Researchers with the University of Florida and the California Institute of Technology have developed a new strain of genetically modified mice that allow scientists to examine the potential usefulness of new therapies for Alzheimer's disease.
The development, reported in a recent edition of the journal PloS Medicine, has helped scientists evaluate the brain's ability to repair one of Alzheimer's hallmark lesions - senile plaque.
These plaques occur when enzymes - substances that cause or speed up chemical reactions - create protein fragments that are called beta amyloid, also known as Abeta. The fragments clump together with other molecules, clogging the spaces between cells and damaging parts of the brain used for memory and decision-making.
The mice were genetically engineered by scientists to respond to a type of therapy designed to stop the production of the damaging amyloid.

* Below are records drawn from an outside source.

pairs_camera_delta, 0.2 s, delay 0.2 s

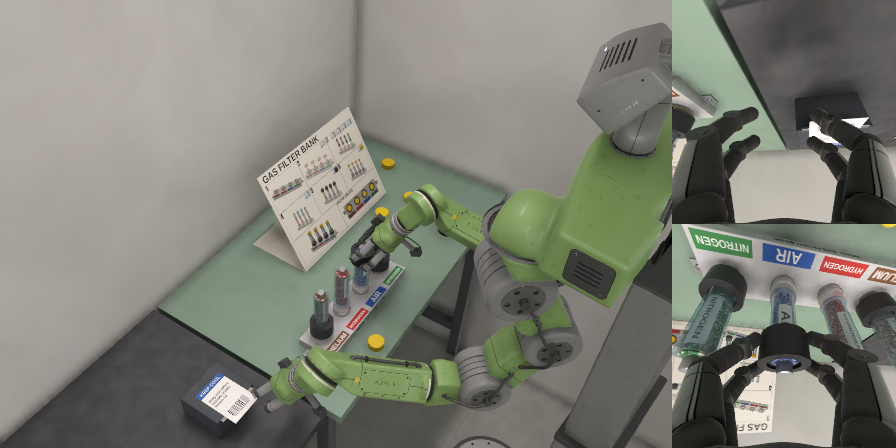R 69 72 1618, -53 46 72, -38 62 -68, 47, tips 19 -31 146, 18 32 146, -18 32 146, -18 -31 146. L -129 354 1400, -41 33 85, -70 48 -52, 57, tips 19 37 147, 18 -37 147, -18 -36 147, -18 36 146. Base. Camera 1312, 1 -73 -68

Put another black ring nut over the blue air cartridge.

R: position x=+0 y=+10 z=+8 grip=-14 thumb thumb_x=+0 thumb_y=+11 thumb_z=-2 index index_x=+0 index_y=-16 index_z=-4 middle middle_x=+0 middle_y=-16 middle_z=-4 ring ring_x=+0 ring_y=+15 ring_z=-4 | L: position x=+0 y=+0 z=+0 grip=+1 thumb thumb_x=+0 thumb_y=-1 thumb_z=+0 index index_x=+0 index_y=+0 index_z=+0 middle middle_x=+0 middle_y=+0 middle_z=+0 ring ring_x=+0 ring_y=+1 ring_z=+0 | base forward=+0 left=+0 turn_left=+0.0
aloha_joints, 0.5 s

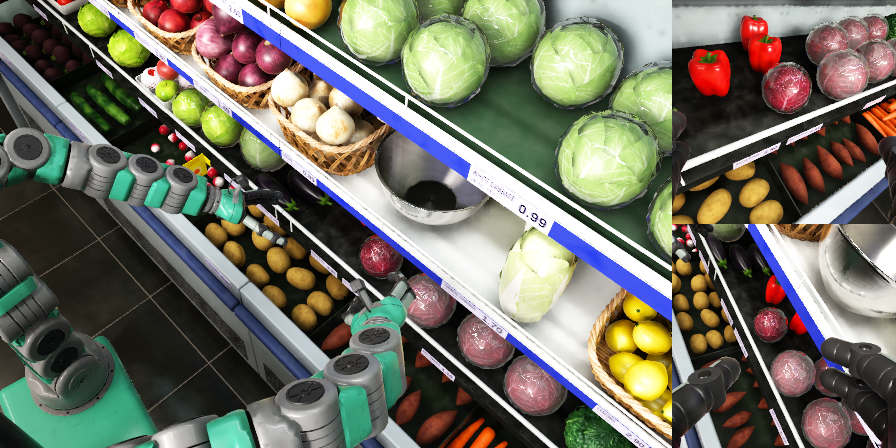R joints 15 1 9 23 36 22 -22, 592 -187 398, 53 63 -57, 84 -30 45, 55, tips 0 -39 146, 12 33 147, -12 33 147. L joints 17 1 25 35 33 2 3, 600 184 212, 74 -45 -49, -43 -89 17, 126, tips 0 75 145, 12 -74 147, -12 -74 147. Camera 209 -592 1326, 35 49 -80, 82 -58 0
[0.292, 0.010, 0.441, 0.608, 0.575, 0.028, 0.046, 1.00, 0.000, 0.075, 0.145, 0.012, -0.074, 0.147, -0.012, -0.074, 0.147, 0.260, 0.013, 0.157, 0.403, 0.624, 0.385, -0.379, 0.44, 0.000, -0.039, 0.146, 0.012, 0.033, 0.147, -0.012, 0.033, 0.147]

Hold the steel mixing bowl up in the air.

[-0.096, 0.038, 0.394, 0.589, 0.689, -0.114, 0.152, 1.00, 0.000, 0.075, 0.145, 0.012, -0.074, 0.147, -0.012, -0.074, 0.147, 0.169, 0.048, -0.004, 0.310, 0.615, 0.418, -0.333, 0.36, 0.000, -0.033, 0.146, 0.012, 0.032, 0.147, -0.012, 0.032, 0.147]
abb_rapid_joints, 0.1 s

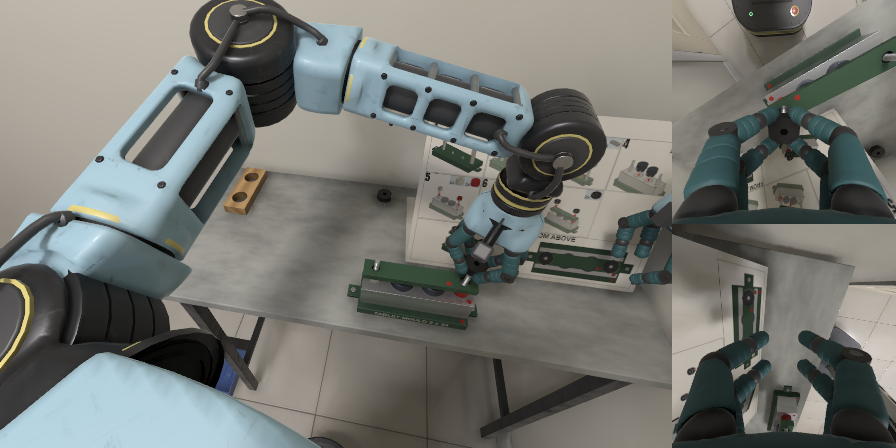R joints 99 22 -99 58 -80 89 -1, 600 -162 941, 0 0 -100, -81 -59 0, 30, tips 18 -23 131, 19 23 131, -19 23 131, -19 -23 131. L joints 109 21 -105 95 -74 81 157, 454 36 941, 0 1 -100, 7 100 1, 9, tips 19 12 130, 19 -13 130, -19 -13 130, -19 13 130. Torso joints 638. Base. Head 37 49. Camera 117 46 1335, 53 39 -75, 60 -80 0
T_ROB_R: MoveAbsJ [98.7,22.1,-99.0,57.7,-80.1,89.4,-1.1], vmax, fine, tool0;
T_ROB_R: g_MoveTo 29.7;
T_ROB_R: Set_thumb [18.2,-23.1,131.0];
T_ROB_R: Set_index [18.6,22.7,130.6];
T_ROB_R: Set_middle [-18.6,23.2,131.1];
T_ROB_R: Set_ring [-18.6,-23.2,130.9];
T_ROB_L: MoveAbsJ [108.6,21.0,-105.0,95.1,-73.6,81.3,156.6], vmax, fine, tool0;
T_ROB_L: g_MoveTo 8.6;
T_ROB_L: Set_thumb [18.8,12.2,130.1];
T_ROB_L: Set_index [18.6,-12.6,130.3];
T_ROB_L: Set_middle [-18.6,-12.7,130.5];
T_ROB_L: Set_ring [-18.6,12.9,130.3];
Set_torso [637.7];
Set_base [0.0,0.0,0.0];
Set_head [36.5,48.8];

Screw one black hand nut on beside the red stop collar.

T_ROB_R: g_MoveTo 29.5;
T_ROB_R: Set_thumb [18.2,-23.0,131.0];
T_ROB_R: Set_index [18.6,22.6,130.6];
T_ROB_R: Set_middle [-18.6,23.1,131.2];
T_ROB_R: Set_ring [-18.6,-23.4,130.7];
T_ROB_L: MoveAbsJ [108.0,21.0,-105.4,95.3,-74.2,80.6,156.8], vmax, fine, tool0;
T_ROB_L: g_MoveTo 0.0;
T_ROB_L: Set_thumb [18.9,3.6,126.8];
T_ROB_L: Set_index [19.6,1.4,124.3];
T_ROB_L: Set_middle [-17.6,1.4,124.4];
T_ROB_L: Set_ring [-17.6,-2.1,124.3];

According to David Borchelt, Ph.D., a professor of neuroscience at the McKnight Brain Institute of University of Florida: "We can stop the disease from getting worse in these mice, but we can't reverse it.
How the Brain Works
"Although it is possible that human brains repair damage better than mouse brains, the study suggests that it may be difficult to repair lesions once they've formed."
The need to recognize and treat Alzheimer's patients at the first signs of impairment will be important to the success of potential treatments, says Joanna Jankowsky, Ph.D., a biologist at the California Institute of Technology and first author of the paper: "The popular expectation was that, once the contribution to the plaque went away, the plaque itself would dissolve.
"But it may be similar to coronary artery disease - once plaques start to occlude your arteries, it's not clear that stopping the contribution to growth will make the occlusion break up and go away."
Alzheimer's disease is a form of dementia, a brain disorder that trips up the thoughts, memory and language skills of about 4.5 million Americans. It is not a normal outcome of aging, but the disease does affect about 5 percent of men and women ages 65 to 74, according to the National Institute on Aging.
Nearly half of people 85 and older may have it.
Reverse the Symptoms?
Drugs collectively known as secretase inhibitors are currently in development, and are based on the theory that lowering production of Abeta could halt progression of the disease and perhaps reverse symptoms.
In the first experiments to test the idea in a mouse model, scientists engineered 25 mice to carry two artificial genes, one designed to continuously produce Abeta in their brains and the other to turn off Abeta production. The "off switch" was triggered when the antibiotic tetracycline was added to the animals' food.
With Abeta production in full swing, the brains of mice at six months of age were filled with plaques. When the researchers switched the system off, they found the existing plaques did not grow or spread, but they did not go away, either.
Scientists from the Johns Hopkins School of Medicine, the Mayo Clinic Jacksonville and the National Cancer Institute made major contributions to the research.